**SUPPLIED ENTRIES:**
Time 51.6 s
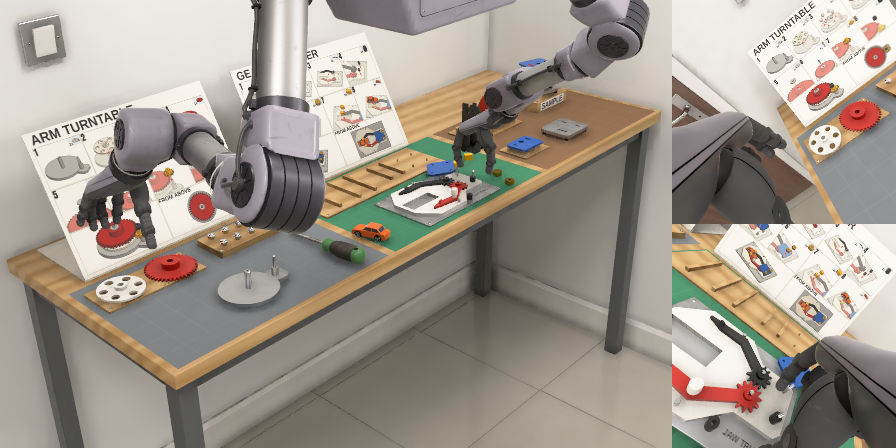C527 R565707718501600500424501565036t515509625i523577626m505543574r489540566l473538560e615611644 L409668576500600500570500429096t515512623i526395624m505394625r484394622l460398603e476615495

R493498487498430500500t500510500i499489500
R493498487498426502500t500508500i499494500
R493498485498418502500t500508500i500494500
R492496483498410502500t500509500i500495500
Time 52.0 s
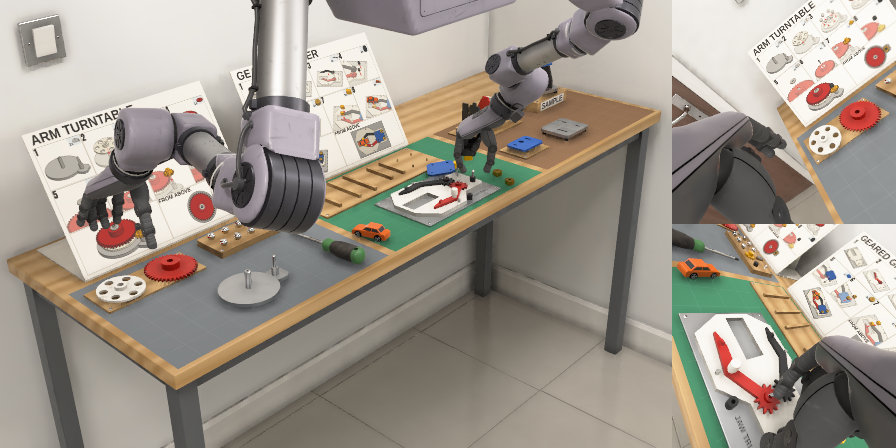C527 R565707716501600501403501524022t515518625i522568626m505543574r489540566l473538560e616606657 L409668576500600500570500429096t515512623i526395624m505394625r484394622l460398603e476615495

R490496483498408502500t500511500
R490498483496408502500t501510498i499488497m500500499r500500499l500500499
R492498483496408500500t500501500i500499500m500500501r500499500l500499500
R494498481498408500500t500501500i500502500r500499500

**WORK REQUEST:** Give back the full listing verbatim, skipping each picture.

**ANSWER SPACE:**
Time 51.6 s
C527 R565707718501600500424501565036t515509625i523577626m505543574r489540566l473538560e615611644 L409668576500600500570500429096t515512623i526395624m505394625r484394622l460398603e476615495

R493498487498430500500t500510500i499489500
R493498487498426502500t500508500i499494500
R493498485498418502500t500508500i500494500
R492496483498410502500t500509500i500495500
Time 52.0 s
C527 R565707716501600501403501524022t515518625i522568626m505543574r489540566l473538560e616606657 L409668576500600500570500429096t515512623i526395624m505394625r484394622l460398603e476615495

R490496483498408502500t500511500
R490498483496408502500t501510498i499488497m500500499r500500499l500500499
R492498483496408500500t500501500i500499500m500500501r500499500l500499500
R494498481498408500500t500501500i500502500r500499500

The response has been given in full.